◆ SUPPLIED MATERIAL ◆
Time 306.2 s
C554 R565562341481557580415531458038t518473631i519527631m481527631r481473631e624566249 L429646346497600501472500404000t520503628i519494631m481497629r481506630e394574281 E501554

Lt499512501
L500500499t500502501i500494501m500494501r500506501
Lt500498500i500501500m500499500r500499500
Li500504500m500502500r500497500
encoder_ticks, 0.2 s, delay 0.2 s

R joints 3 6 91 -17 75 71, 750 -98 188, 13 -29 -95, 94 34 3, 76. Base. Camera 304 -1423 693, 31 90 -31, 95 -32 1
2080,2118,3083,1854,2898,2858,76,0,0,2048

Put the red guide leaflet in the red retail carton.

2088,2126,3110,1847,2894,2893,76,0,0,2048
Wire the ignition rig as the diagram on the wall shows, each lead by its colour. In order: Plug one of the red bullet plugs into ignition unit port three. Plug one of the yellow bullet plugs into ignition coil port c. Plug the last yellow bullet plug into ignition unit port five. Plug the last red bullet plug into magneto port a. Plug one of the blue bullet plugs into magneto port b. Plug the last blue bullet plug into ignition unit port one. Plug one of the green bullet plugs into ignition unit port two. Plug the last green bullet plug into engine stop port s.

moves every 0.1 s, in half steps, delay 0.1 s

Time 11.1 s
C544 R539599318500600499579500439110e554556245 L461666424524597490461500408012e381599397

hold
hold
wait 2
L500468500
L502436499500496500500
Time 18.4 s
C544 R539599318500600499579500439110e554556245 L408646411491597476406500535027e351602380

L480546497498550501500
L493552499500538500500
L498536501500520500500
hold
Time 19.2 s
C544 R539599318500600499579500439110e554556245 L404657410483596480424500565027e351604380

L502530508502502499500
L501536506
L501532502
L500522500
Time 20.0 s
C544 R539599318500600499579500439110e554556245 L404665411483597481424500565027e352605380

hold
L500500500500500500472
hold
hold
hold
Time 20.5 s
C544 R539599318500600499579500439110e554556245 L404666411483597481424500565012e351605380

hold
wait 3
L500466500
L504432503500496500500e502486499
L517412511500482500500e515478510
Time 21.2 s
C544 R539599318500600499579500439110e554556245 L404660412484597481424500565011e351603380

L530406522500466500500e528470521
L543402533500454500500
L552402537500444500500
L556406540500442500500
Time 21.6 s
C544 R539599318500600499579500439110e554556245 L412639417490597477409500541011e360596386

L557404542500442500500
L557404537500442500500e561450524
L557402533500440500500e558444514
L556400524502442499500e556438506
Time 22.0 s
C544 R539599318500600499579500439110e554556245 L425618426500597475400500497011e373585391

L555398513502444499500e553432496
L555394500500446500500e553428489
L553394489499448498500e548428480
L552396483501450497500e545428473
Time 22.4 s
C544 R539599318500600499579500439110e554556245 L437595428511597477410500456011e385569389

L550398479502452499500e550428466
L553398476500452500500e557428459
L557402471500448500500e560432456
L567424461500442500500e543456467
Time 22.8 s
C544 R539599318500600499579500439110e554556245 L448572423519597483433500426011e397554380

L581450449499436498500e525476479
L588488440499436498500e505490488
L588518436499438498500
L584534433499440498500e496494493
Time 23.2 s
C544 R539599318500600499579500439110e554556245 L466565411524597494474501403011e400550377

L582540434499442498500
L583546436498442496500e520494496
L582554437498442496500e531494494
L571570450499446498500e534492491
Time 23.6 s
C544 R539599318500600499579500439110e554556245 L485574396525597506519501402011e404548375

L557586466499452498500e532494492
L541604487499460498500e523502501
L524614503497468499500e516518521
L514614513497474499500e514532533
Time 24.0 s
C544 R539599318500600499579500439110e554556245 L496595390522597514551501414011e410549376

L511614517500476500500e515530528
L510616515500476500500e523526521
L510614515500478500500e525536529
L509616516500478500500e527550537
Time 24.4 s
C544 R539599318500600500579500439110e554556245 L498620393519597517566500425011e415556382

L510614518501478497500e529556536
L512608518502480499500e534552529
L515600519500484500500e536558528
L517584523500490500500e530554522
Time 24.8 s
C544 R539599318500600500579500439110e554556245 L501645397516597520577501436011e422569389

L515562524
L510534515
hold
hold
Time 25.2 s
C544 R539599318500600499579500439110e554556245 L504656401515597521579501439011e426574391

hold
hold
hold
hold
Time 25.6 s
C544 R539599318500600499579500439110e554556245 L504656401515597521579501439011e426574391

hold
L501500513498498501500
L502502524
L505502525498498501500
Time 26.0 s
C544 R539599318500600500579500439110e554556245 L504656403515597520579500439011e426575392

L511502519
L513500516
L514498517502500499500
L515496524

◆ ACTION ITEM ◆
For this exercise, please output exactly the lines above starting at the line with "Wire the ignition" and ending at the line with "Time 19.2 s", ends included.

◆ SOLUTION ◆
Wire the ignition rig as the diagram on the wall shows, each lead by its colour. In order: Plug one of the red bullet plugs into ignition unit port three. Plug one of the yellow bullet plugs into ignition coil port c. Plug the last yellow bullet plug into ignition unit port five. Plug the last red bullet plug into magneto port a. Plug one of the blue bullet plugs into magneto port b. Plug the last blue bullet plug into ignition unit port one. Plug one of the green bullet plugs into ignition unit port two. Plug the last green bullet plug into engine stop port s.

moves every 0.1 s, in half steps, delay 0.1 s

Time 11.1 s
C544 R539599318500600499579500439110e554556245 L461666424524597490461500408012e381599397

hold
hold
wait 2
L500468500
L502436499500496500500
Time 18.4 s
C544 R539599318500600499579500439110e554556245 L408646411491597476406500535027e351602380

L480546497498550501500
L493552499500538500500
L498536501500520500500
hold
Time 19.2 s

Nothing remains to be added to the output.